Representative data set
Marks for user alignment and face capture apparatus
We assembled a prototype wearable camera system to acquire necessary
preliminary test data. (see Figure
2)The apparatus consists of: a color
camera, an infrared(IR) sensitive black and white camera, a low-power
IR illuminator, two digital video(DV) recorder decks, one video
character generator, one audio tone generator, and four lithium ion
cam-corder batteries. The DV deck, character generator, tone
generator, camera DSP unit, and battery/power system are housed in a
camera vest. The cameras, head mount display, and infrared illuminator
are mounted on a plastic helmet for increased stability and precision
of capture. Using infrared sensitive cameras with infrared emitting
illuminators allows for night time capture or semi-covert operation.

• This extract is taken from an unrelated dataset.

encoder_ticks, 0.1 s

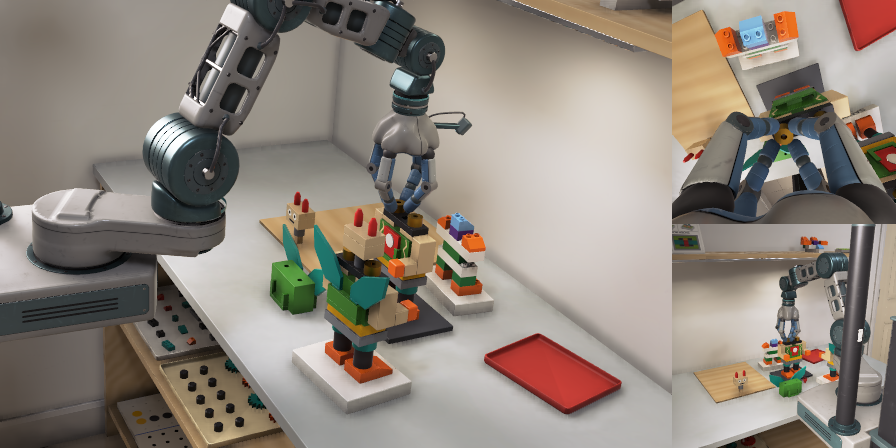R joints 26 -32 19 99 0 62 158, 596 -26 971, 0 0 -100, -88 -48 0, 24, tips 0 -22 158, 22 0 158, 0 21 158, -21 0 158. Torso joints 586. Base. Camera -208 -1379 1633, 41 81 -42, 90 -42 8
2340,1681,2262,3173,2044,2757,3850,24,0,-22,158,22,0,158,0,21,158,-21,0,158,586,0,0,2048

Unfortunately, data captured at the conference did not make use of the
illuminator as sunlight and incandesant lighting provided more than
enough IR radiation for capture.
The output of one camera is split with a low-power video distribution
amplifier and displayed in one eye of the head mount display. The
signal is annotated with two 'x' characters spaced and centered
horizontally then placed one third of the way from the top of the
video frames (Figure 2). The other copy of the
signal is saved to DV tape. To capture face data, the wearer of the
vest approaches a subject and aligns the person's eyes with the two
'x' characters. The 'x' characters represent known locations for a
subject's eyes to appear in the video feed. The marks and lens focus
are ideally calibrated to be appropriate for footage taken at normal
conversational distances from the subject. Once the marks are aligned,
the wearer pushes a button that injects an easily detected tone into
the DV deck's audio channel for later recovery. The audio tones serve
as ground-truth markers for training purposes.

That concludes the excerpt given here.